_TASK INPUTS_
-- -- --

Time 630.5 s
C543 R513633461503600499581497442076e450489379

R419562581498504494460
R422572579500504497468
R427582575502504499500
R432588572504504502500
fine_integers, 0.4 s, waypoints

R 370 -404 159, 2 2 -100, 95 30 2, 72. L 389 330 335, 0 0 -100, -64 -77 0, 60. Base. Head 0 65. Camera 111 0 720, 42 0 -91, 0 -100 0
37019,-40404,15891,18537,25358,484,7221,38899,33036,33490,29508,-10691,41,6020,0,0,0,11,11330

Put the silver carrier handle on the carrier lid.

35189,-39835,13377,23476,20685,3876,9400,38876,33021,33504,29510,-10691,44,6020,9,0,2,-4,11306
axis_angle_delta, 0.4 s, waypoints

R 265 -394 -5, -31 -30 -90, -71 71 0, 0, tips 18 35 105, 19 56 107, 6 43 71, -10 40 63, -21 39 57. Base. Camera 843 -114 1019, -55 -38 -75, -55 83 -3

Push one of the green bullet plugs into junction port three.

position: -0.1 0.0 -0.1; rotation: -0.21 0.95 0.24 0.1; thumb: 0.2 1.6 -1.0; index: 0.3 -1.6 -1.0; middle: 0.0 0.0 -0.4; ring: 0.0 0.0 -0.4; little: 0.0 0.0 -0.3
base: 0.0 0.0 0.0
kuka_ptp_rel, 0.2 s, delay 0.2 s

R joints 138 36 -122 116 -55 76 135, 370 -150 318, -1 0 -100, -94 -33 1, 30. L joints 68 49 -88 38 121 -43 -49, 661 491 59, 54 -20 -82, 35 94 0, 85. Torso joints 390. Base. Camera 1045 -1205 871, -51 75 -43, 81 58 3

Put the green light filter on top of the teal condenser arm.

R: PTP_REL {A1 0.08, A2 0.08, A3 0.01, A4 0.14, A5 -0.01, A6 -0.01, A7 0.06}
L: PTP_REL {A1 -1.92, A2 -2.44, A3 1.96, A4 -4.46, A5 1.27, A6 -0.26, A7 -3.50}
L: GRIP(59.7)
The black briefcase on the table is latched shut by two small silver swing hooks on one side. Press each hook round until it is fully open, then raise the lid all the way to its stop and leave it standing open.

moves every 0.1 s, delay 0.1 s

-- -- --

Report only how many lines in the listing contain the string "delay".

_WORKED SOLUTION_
2